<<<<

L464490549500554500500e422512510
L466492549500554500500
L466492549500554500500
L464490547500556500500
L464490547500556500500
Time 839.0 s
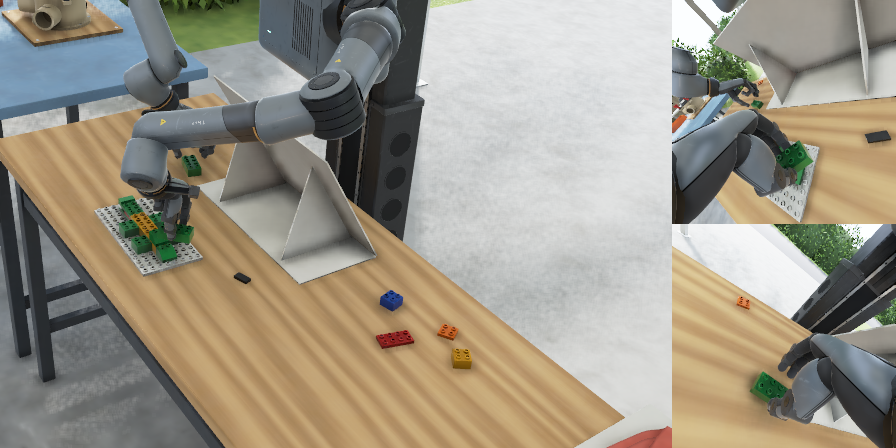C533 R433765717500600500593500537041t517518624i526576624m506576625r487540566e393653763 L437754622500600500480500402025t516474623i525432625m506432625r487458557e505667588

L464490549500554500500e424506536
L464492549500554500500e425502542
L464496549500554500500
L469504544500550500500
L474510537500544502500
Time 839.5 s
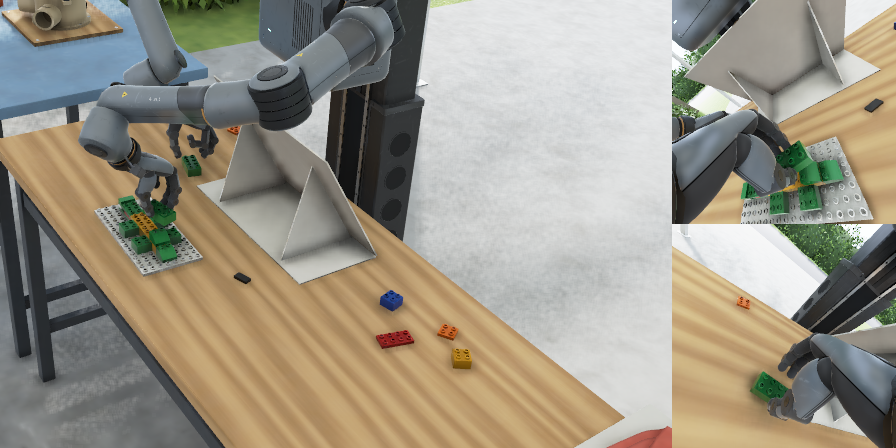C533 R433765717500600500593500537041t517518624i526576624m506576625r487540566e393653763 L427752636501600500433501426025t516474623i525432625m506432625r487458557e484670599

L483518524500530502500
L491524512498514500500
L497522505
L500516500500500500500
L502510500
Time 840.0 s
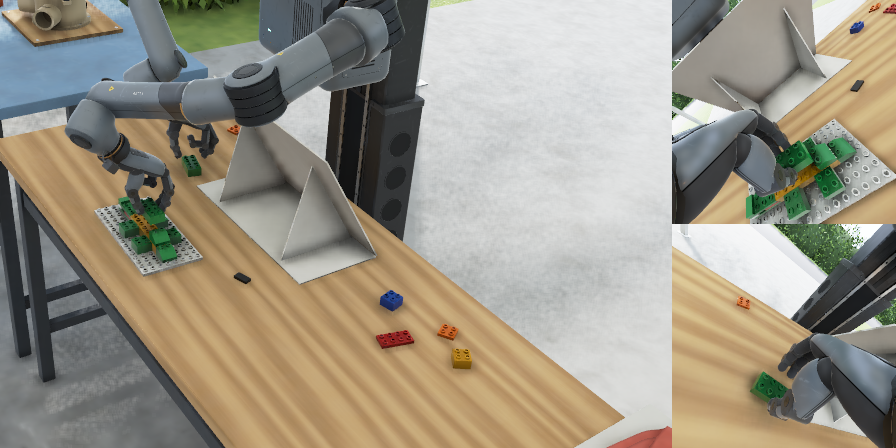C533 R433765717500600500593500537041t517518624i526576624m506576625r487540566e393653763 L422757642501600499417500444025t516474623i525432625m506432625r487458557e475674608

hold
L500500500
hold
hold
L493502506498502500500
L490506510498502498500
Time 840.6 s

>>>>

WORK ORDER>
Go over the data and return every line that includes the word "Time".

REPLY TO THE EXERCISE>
Time 839.0 s
Time 839.5 s
Time 840.0 s
Time 840.6 s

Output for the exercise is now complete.